I've been feeling the need to psychologically and spiritual clean out as well. After 14 years of serious financial struggle since the failure of my business, I am finally to a place where I can let my shoulders drop a bit. After five years of the most dysfunctional work environment that I've ever witnessed in 25 years of consulting with organizations, three layers of management above me have either been removed or quit in the last months. While we are now at about half-staff, and a crushing workload faces me daily as far as I can see, I can find potential that new leadership may bring. Hope is on the horizon.
All that leads me to have discovered in these three weeks that I've been in serious fight-or-flight mode for years. For so long, that it has become habitual. While the content of the class has not been anything I didn't know or even anything that I didn't practice for years, it has helped me re-member who I am. I say re-member because it feels like part of myself was put on a shelf and forgotten. If this class hasn't helped me pull it off the shelf and reintegrate it completely, at the very least I have it in my hands--all of me in my hands.

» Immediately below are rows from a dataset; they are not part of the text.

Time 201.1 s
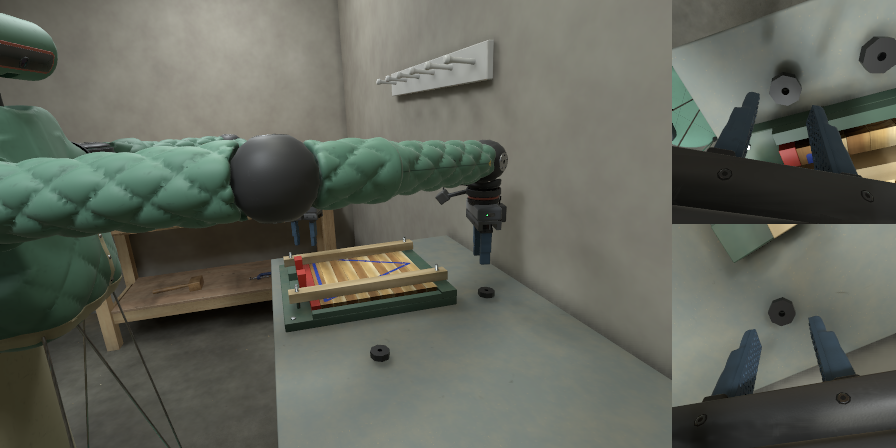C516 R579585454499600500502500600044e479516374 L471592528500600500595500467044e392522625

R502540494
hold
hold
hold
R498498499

The cleaning out that I really feel the need for right now is getting rid of all the habits and behaviors that came with the fight-or-flight so that I literally have room to breathe again. And, the funny thing is that I also think I want to actually clean out, not just metaphorically.
The myth of Psyche demonstrates that the role of women is to sort, pick out what is useful and what has outlived it usefulness. I think my sorting muscles have atrophied, and physically cleaning my desk, files, closet, and pantry will help me get them in shape for the spiritual sorting I am beginning. While I might like to treat my psyche like my desk and make all the clutter just go away, I know that good stuff is buried in there that I don't want to lose. So, sort I will.